Les joueurs vous ont-ils mis à l’aise ?

Nedim Remili a blagué avec nous, Nikola Karabatic a eu aussi un petit mot au début puis à la fin. Cela fait plaisir de voir ces stars internationales aussi avenantes.

Et justement, comment as-tu été réussi à passer du statut de spectateur, voire de fan, à celui d’arbitre ?

Forcément quand on a l’habitude d’arbitrer de la N3 masculine par exemple, c’est très différent. Avec l’équipe de France, toutes les passes vont là où elles doivent arriver. Les tirs sont presque tous cadrés. Les relances des gardiens sont impeccables. Tout va très vite en fait. C’est très agréable et cela donne vraiment envie d’aller voir plus haut.

N’était-ce pas trop délicat de siffler des fautes ?

Il y avait pas mal de joie de vivre sur le terrain donc les coups de sifflets n’ont pas été si nombreux. Mais quand il a fallu mettre une sanction de 2 minutes à Remili… Je me suis s’approché de lui avec mon bras levé qui arrivait juste à la hauteur de sa tête (rire). Cela fait bizarre car ce sont tous des armoires à glace par rapport à nous.

À la fin de cet entraînement, as-tu partagé un petit moment avec les joueurs ?

Pendant que la séance de dédicaces se mettait en place, nous avons pu discuter avec les joueurs avant que les enfants arrivent.
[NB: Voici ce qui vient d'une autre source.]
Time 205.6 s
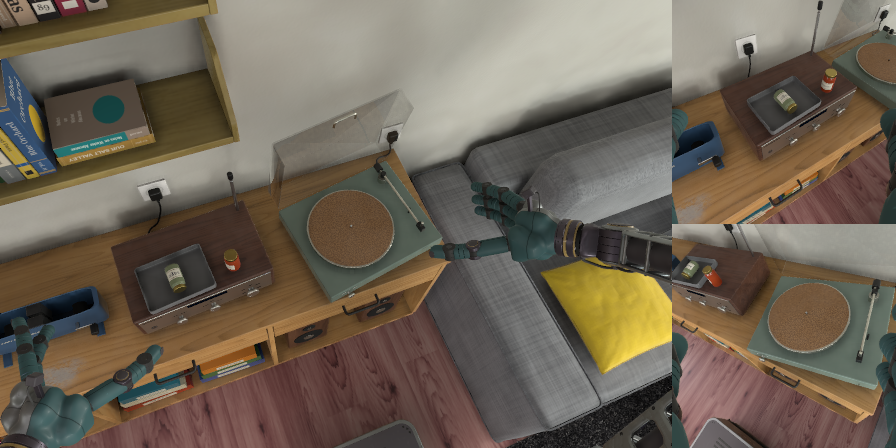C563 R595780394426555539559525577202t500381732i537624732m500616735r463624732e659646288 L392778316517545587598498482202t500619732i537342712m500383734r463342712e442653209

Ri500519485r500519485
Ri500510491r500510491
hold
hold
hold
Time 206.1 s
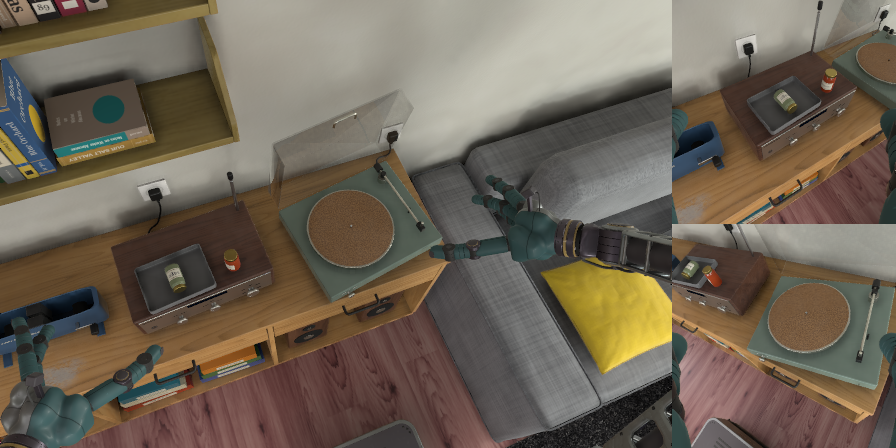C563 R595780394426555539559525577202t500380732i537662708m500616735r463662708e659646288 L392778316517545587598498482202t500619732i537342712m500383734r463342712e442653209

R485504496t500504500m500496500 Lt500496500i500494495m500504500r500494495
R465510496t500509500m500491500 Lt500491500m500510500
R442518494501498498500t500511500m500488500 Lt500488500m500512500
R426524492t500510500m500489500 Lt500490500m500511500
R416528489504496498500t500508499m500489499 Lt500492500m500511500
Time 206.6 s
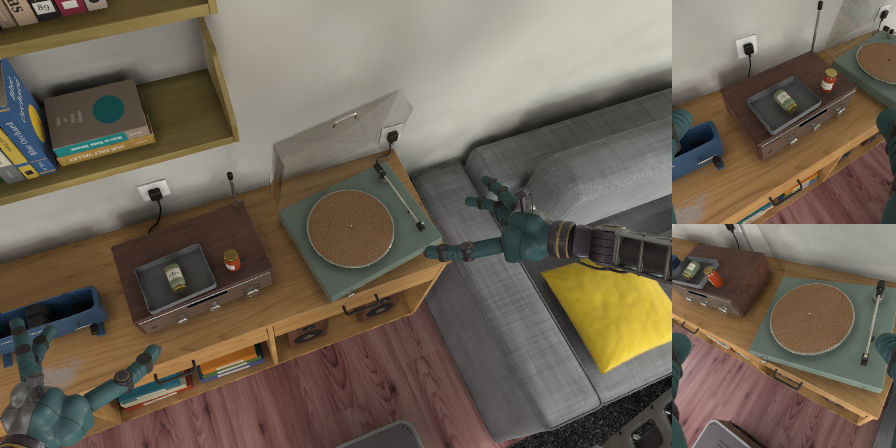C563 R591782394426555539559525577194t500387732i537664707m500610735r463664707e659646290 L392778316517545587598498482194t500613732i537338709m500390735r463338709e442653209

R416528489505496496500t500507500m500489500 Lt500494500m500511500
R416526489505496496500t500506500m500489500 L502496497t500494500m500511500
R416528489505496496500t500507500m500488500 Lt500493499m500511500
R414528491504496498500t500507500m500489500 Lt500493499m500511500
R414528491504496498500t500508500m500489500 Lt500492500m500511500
Ils étaient tous avenants et c’était agréable d’échanger. Depuis notre petite île, cela nous parait inaccessible. Vivre ces moments, c’est vraiment appréciable.
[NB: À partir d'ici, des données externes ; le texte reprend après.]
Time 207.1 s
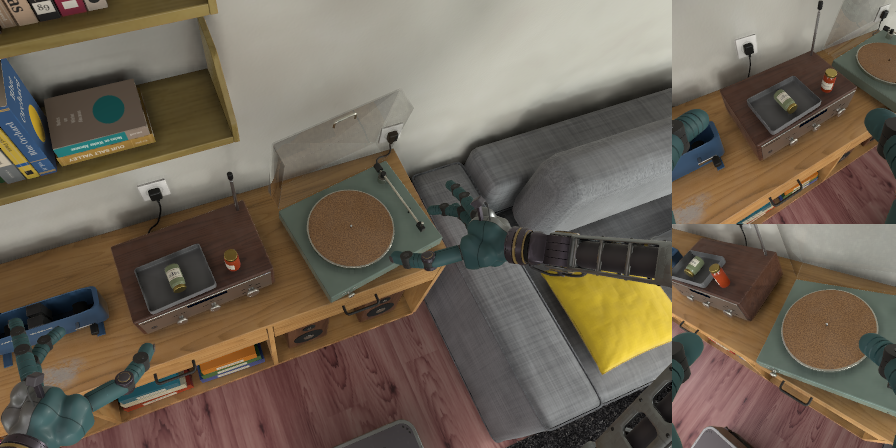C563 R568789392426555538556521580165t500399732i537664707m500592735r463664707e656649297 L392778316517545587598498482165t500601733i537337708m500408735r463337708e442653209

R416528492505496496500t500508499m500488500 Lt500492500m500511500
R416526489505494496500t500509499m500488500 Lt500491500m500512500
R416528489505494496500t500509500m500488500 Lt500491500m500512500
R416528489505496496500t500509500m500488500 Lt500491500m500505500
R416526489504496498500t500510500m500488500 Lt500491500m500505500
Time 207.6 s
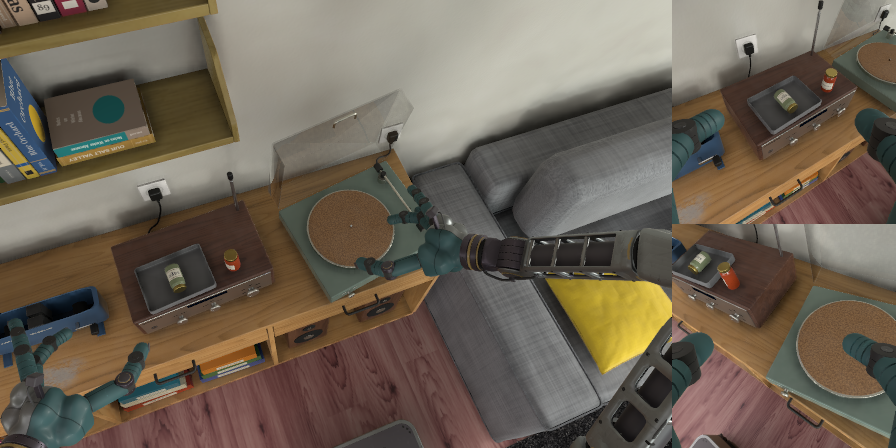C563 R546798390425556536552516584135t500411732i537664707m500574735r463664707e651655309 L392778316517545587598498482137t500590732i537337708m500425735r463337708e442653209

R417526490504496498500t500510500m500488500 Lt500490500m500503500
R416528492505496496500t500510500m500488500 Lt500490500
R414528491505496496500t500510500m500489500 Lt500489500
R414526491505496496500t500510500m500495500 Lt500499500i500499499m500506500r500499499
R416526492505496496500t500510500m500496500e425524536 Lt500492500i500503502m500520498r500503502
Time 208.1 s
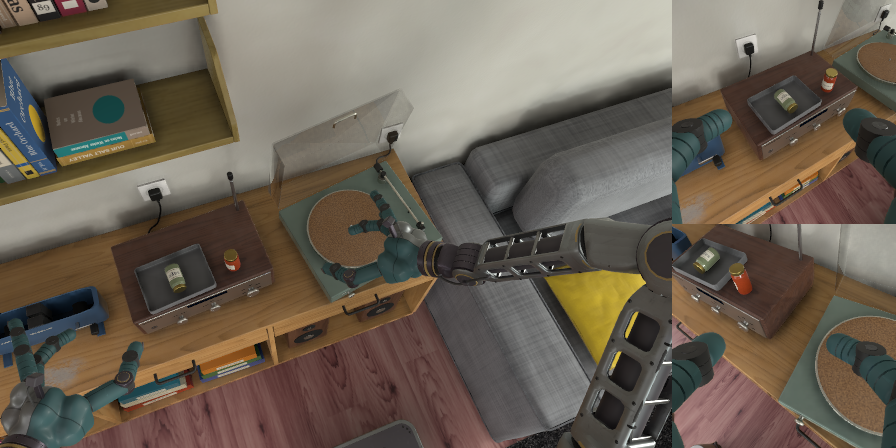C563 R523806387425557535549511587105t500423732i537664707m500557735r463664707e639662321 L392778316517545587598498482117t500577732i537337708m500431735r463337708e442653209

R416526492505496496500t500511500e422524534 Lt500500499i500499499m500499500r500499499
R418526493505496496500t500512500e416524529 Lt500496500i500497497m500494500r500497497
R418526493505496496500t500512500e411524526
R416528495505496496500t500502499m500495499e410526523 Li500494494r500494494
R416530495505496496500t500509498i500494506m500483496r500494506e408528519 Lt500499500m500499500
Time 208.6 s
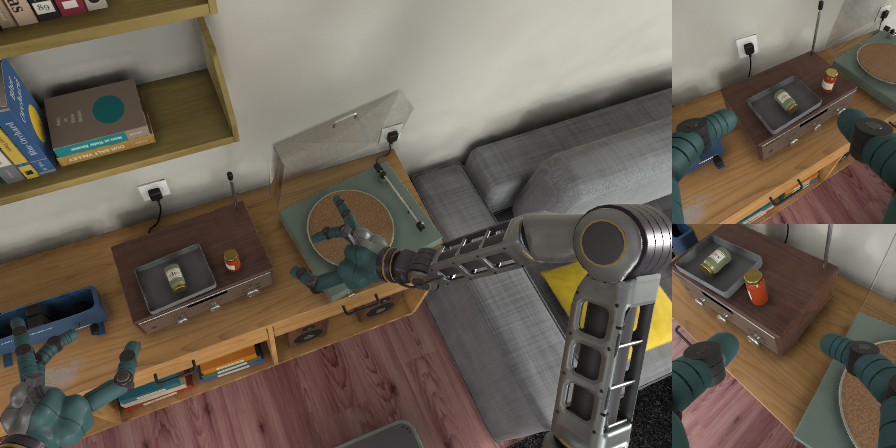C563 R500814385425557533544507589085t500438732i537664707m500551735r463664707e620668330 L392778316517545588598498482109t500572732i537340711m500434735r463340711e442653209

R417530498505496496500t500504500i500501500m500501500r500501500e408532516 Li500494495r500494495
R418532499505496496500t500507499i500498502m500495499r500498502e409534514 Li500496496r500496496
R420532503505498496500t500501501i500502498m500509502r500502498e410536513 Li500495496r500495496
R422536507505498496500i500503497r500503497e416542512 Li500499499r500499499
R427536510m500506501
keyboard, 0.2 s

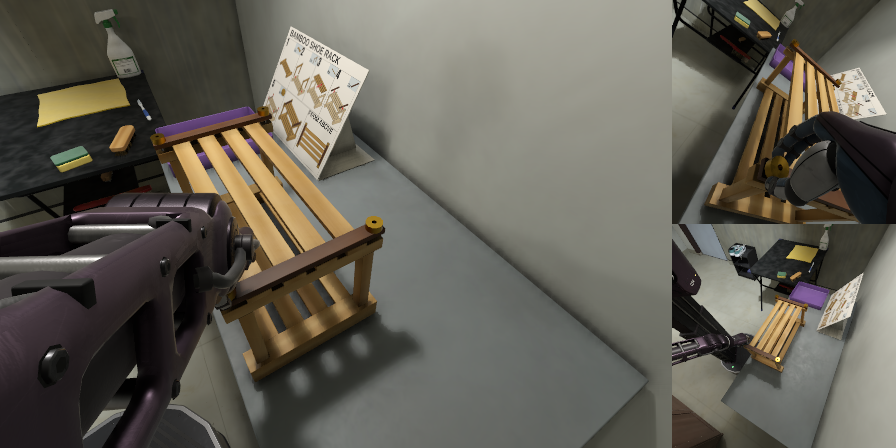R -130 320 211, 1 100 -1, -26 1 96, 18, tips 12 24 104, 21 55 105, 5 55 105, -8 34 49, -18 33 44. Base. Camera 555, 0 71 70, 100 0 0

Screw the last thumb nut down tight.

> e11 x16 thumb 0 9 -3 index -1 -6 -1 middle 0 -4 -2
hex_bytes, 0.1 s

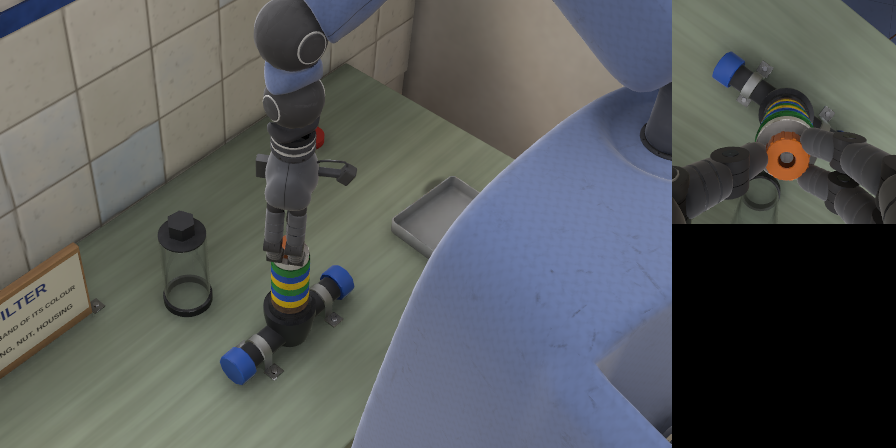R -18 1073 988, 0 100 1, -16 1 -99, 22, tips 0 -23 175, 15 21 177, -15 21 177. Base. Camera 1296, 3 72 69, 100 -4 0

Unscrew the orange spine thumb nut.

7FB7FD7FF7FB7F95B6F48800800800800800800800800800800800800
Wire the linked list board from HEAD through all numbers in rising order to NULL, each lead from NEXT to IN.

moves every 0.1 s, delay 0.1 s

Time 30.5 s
Tu es élu à la Ligue, arbitre mais pratiques-tu encore ?

Je joue toujours en pré-nationale et le plus haut où j’ai évolué, c’était en N3, mais j’étais trop juste. Je joue au poste d’ailier gauche ou de demi-centre.

Et tu as pu échanger plus particulièrement avec Kentin Mahé qui évolue dans le même registre…
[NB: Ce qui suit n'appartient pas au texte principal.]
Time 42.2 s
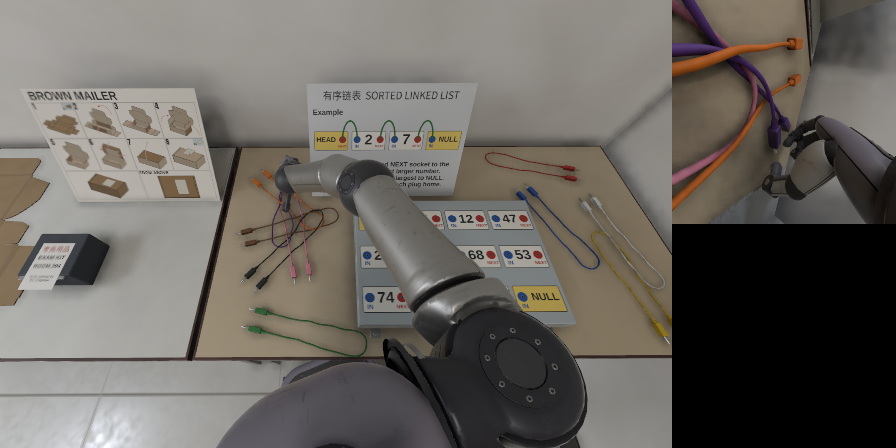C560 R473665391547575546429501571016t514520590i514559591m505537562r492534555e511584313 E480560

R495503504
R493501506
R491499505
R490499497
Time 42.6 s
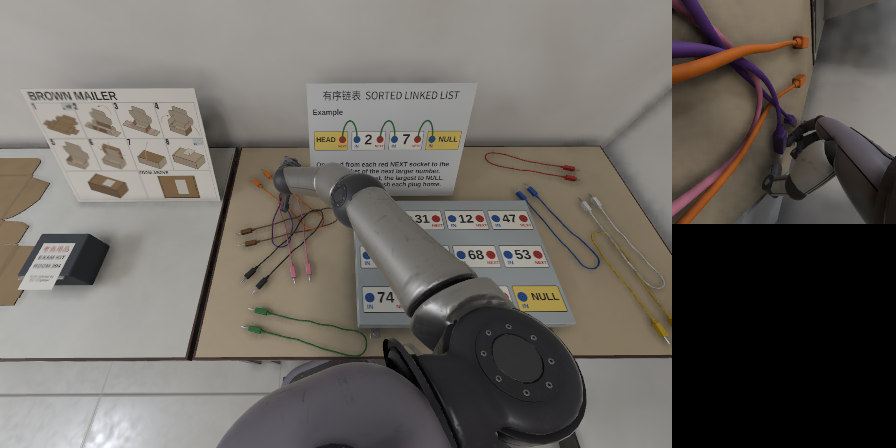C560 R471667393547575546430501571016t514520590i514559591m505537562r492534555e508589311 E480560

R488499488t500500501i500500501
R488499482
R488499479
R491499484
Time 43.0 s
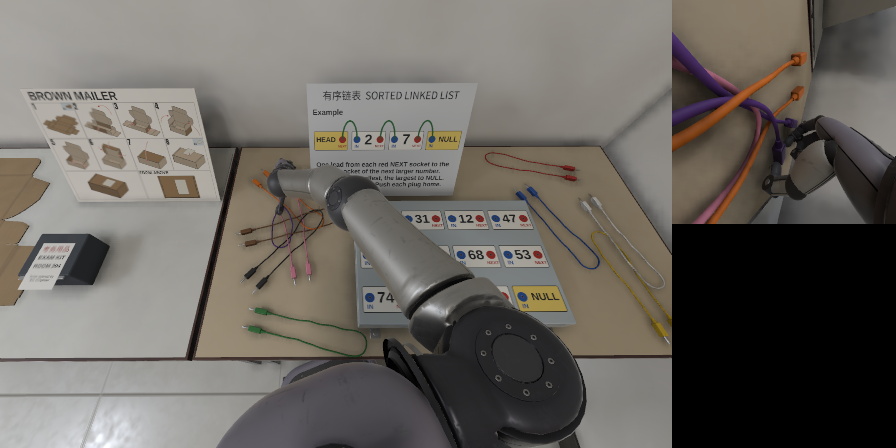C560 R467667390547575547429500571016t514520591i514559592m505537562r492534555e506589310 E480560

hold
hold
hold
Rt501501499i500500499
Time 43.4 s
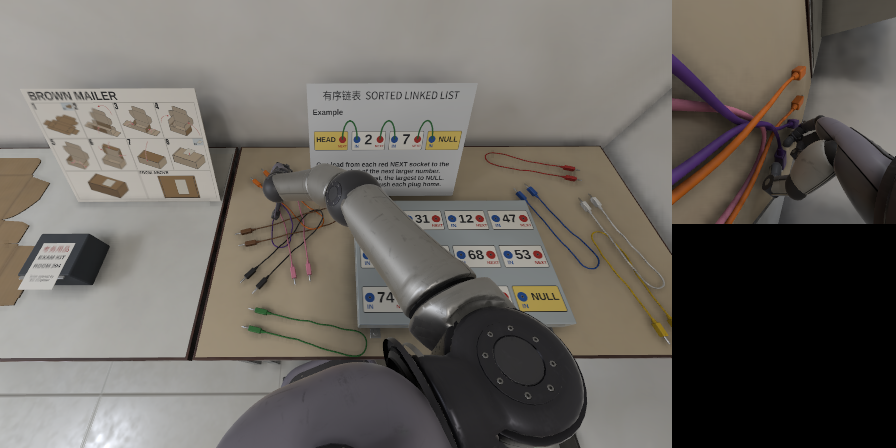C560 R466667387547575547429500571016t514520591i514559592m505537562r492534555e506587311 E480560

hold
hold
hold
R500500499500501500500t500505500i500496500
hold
En tant que spectateur et amoureux du handball, c’est l’un de mes joueurs préférés pour ne pas dire que c’est mon favori. Par exemple, je manque clairement de bras alors j’adore jouer « passe-pivot ». Je sais ce dont il est capable et je bave de voir ce qu’il sait réaliser. J’adore ce joueur.

Comment ont réagi les enfants de ton club, Handball Ajaccio Club, qui faisaient partie des heureux élus dans les tribunes ?

Ils étaient une petite quarantaine. On s’est pas mal fait brancher car il semble que j’étais bien pâle avant de débuter (rire). Au moment des pauses et à la fin, les enfants me disaient de demander des maillots, etc…

Était-ce la première fois que tu croisais les Bleus ?

En 1996, Claude Onesta était venu avec l’équipe de France et, en tant que client de la Caisse d’Épargne, j’avais été invité. J’avais pu participer à un moment en commun mais cette fois-ci je ne m’attendais pas à ce que les joueurs soient aussi accessibles.

Crois-tu que les enfants qui étaient présents puissent être inspirés pour se tourner vers l’arbitrage ?

Je l’espère. J’essaie, au sein du club, de leur montrer que tout est possible. Si on n’a pas le niveau suffisant en handball, on peut voir plus haut soit en arbitrant, soit en entraînant. Avec Joan, en 2017, nous avions participé aux finales de la coupe de France à Bercy. Nous avions arbitré la finale régionale féminine entre le CHB Auneau et l’ES Colombienne. Pour nous, c’était quelque chose d’énorme et on ne pensait pas faire un truc encore plus grand dans notre vie. Mercredi, même si c’était seulement un entrainement, c’était plus fort que devant 8000 personnes à Bercy, en terme d’émotions. Cela avait rendu fiers nos familles, nos coéquipiers et nos dirigeants et là, à nouveau, nous avons démontré que l’on peut accéder à quelque chose de grand même si on n’est pas doué avec un ballon.